Choosing to work with halogenated, fluorinated alcohols requires a certain pragmatism. My own career, moving from academic research to industry consulting, taught me the value of balancing short-term lab wins with a long view on environmental stewardship. That means keeping a sharp eye on obsolescence, regulatory shifts, and advances in chemistry that hint at possible improvements. If a safer, cleaner, or more sustainable alternative emerges, responsible teams weigh the benefits quickly and act decisively. For now, though, 4-Bromo-3,3,4,4-tetrafluoro-1-butanol delivers a blend of reactivity and durability that few other building blocks can match.

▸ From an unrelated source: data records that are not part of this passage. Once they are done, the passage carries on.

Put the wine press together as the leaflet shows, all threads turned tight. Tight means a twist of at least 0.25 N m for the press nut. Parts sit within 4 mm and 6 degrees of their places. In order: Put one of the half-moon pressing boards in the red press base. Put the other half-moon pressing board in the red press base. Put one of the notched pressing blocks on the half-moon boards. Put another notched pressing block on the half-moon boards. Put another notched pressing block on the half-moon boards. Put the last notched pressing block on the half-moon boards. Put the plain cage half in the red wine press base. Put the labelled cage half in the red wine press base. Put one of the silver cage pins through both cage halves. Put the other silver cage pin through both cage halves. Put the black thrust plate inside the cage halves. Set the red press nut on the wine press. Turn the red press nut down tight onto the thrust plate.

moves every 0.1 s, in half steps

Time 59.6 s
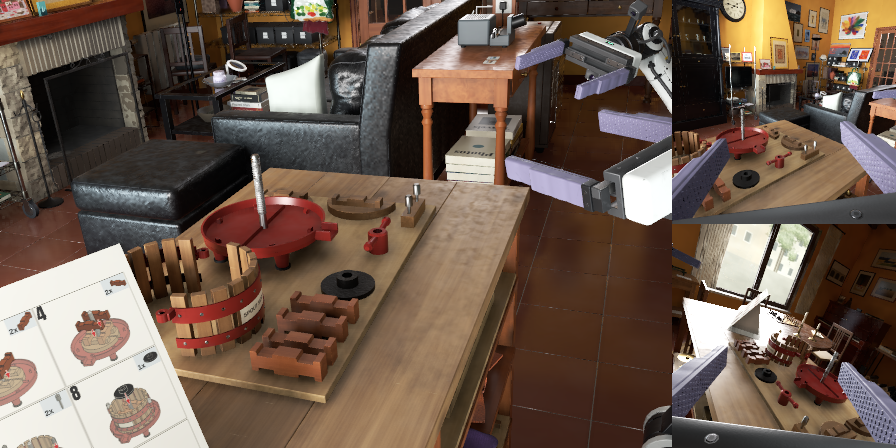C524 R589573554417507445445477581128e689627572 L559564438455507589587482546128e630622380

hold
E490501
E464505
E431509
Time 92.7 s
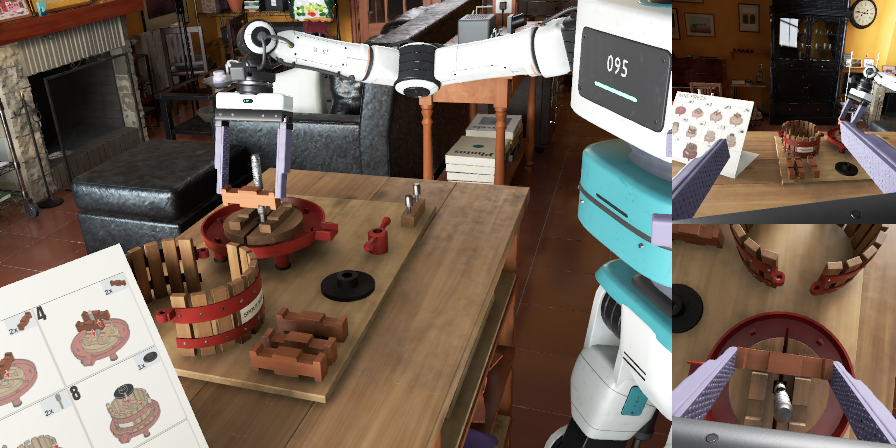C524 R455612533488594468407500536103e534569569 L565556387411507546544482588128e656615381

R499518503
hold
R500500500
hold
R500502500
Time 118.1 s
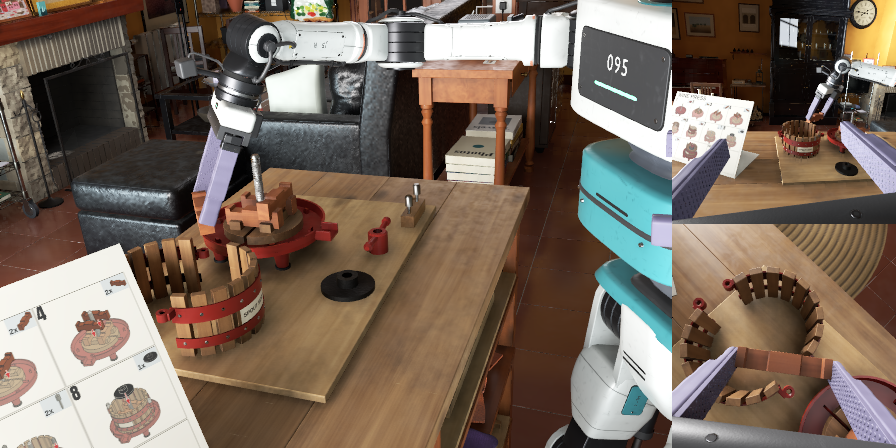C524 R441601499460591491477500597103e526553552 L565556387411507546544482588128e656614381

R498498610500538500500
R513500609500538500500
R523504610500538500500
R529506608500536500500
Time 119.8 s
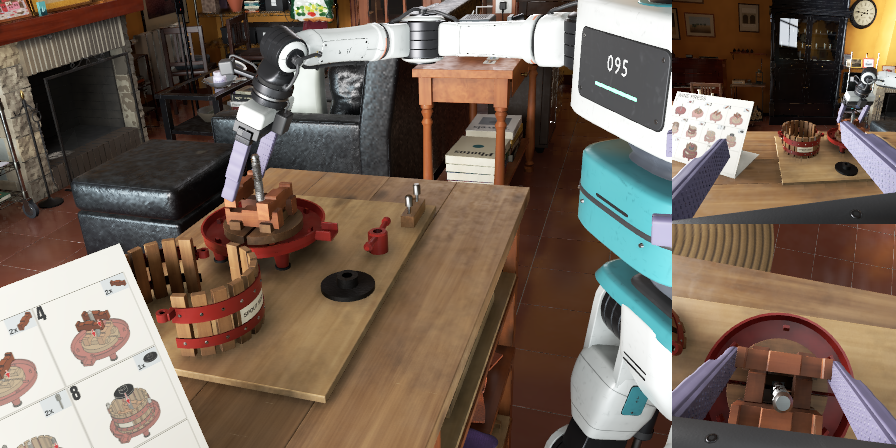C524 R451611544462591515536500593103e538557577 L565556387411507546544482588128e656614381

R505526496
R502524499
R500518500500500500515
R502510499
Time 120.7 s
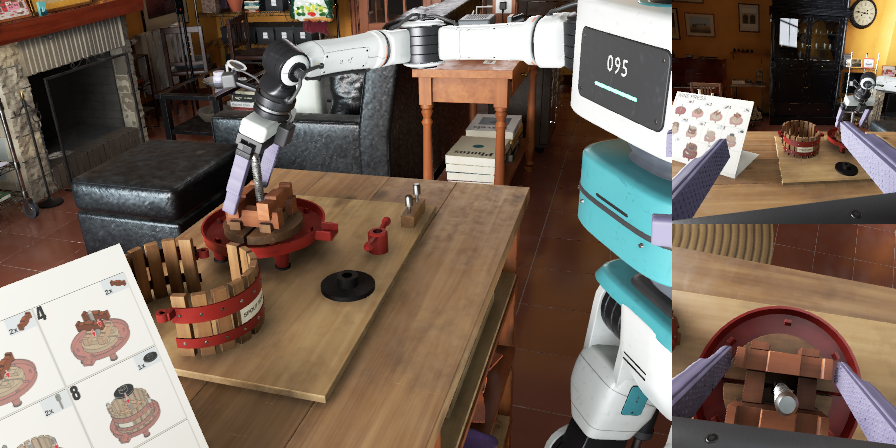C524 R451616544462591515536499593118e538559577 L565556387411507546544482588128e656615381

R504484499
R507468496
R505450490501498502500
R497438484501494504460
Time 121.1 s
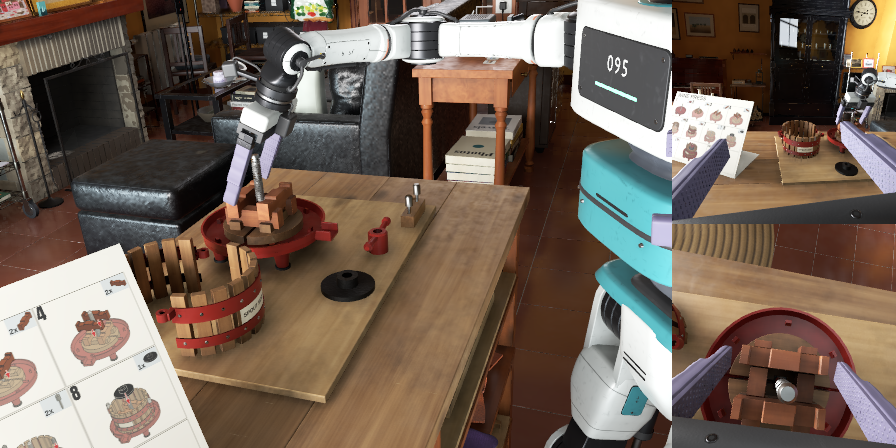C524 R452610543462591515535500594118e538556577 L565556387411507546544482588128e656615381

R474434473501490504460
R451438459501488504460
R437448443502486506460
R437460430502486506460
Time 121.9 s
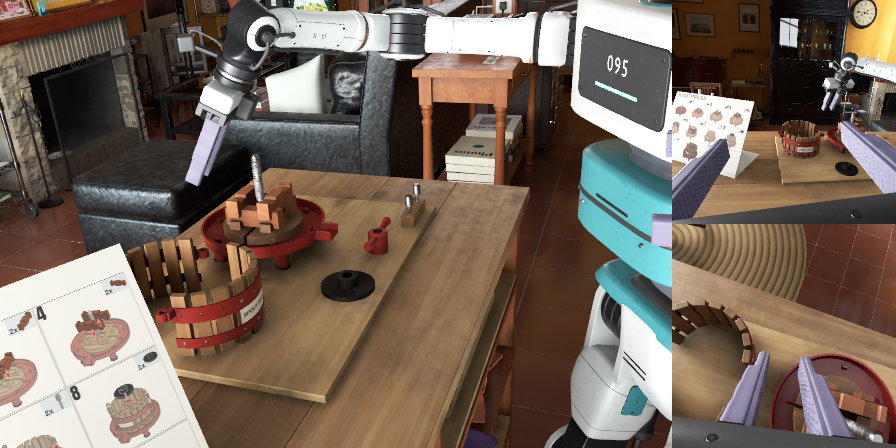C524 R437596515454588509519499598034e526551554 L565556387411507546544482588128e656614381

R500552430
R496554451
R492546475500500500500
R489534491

As global demand for precision chemicals ramps up, scrutiny and innovation move in tandem. 4-Bromo-3,3,4,4-tetrafluoro-1-butanol looks primed for steady use in tightly controlled settings where its unique chemistry makes a difference—pharmaceutical intermediates, advanced material starts, and possibly the next generation of custom-built molecules for farming, medicine, and technology. My years in labs and plant floors tell me the next chapter depends not just on what the molecule does, but on how thoughtfully it’s managed. Training, rigorous process design, smart regulation, and open channels between suppliers and users chart a responsible future for specialty materials.
For all its chemical strength, the most important lesson is one of human care—respecting every stage of the journey, from synthesis to safe disposal. 4-Bromo-3,3,4,4-tetrafluoro-1-butanol doesn’t replace traditional building blocks, but it does redefine what’s possible in fields that need precision, resilience, and just the right touch of synthetic creativity.